Como o otimismo mexe com a estrutura do cérebro
Pesquisadores apontam que o pensamento otimista pode ser exercitado, e provoca mudanças significativas no cérebro
Pensar sobre o futuro de maneira otimista é um processo que remodela fisicamente o cérebro, promovendo maior bem-estar emocional e resiliência. Recentes descobertas na neurociência indicam que a visualização de possibilidades positivas à frente incentiva a reconfiguração saudável de circuitos neurais, um fenômeno conhecido como neuroplasticidade.
A ciência da esperança
O cérebro não é uma estrutura fixa. Ele se adapta e muda com base em nossos pensamentos e experiências.
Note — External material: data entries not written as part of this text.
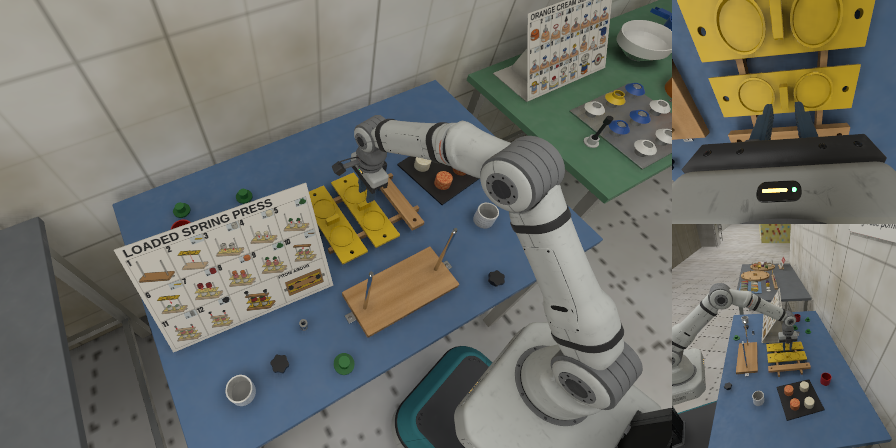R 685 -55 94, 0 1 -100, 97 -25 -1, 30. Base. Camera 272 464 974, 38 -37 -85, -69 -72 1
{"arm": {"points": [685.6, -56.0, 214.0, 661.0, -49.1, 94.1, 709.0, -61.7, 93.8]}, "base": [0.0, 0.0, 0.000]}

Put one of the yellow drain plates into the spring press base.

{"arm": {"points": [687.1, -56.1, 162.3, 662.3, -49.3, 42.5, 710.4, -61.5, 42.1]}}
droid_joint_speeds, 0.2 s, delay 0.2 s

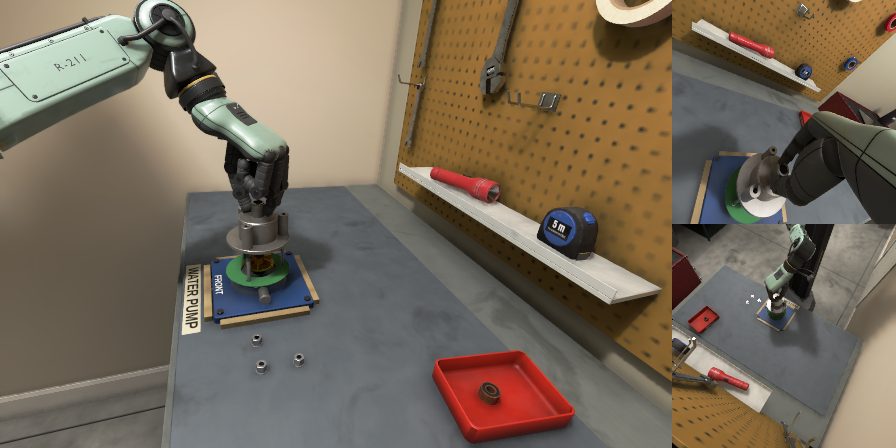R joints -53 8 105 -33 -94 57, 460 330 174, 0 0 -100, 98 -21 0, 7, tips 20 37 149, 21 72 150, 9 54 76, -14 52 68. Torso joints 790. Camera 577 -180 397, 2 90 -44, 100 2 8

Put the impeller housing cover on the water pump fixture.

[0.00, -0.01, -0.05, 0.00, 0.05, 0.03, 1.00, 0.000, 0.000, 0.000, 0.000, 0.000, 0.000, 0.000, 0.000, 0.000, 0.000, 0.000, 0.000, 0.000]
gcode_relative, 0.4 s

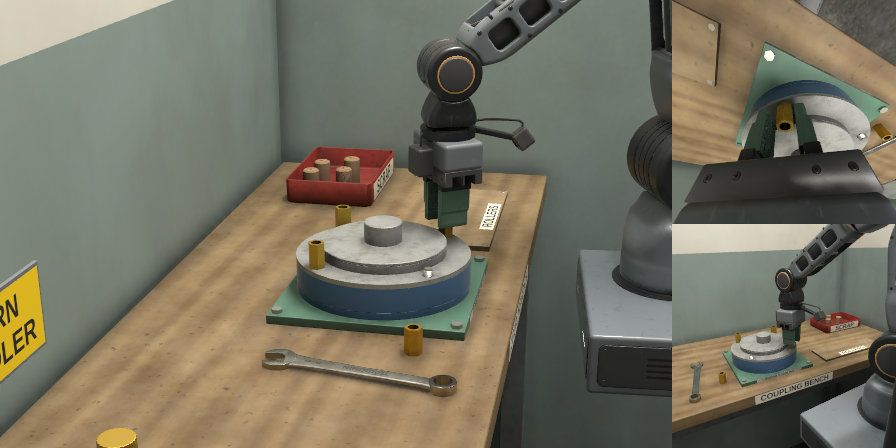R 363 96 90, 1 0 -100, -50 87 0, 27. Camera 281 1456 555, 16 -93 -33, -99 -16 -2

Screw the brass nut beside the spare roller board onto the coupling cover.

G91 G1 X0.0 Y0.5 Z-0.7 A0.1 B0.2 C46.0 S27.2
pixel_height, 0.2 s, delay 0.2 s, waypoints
Segundo Jennice Vilhauer, diretora do Programa de Psicoterapia Ambulatorial Adulta da Emory University, o pensamento positivo focado no futuro funciona como um exercício para o cérebro, estimulando essa neuroplasticidade.
Uma pesquisa publicada na Frontiers in Psychology em 2019 mostrou que indivíduos que praticavam regularmente a visualização de um futuro positivo apresentavam aumento de atividade no córtex pré-frontal, área crucial para tomada de decisões, regulação emocional e comportamentos direcionados a metas.
Além disso, a esperança e o otimismo ativam regiões cerebrais ligadas à recompensa e motivação. Um estudo de 2020 no Journal of Positive Psychology destacou como pensamentos esperançosos estimulam o estriado ventral e o córtex orbitofrontal medial, áreas diretamente associadas a sentimentos de prazer e ao impulso para alcançar objetivos.
No nível neuroquímico, o otimismo está ligado à liberação de dopamina, neurotransmissor central para motivação e antecipação de resultados positivos, o que reforça padrões de pensamento otimistas. A serotonina, envolvida na regulação do humor e estabilidade emocional, também pode aumentar com sentimentos de esperança e progresso em direção a metas.
Pessoas otimistas, conforme pesquisa de 2017 na Social Cognitive and Affective Neuroscience, demonstram maior atividade em áreas de regulação emocional, como o córtex cingulado anterior, respondendo ao estresse de maneira mais eficaz.
A vida não ajuda, mas não custa tentar…
Apesar dos benefícios, pensar positivamente sobre o futuro pode ser desafiador. Temos uma tendência natural à negatividade – um viés evolutivo que, historicamente, nos ajudava a identificar ameaças, mas que agora pode nos levar a focar em decepções passadas ou antecipar o pior. A incerteza sobre o futuro também pode gerar ansiedade, levando o cérebro a preferir a cautela ou o pessimismo. Sem metas claras, torna-se difícil visualizar resultados positivos.
Psicólogos garantem que existem métodos estruturados para treinar o cérebro a ser mais otimista. Abordagens como a Terapia Direcionada ao Futuro (FDT, do inglês Future Directed Therapy) utilizam técnicas baseadas na neurociência, incluindo visualização, definição de metas, gratidão e mindfulness, para aprimorar a capacidade de pensar positivamente e manter a motivação.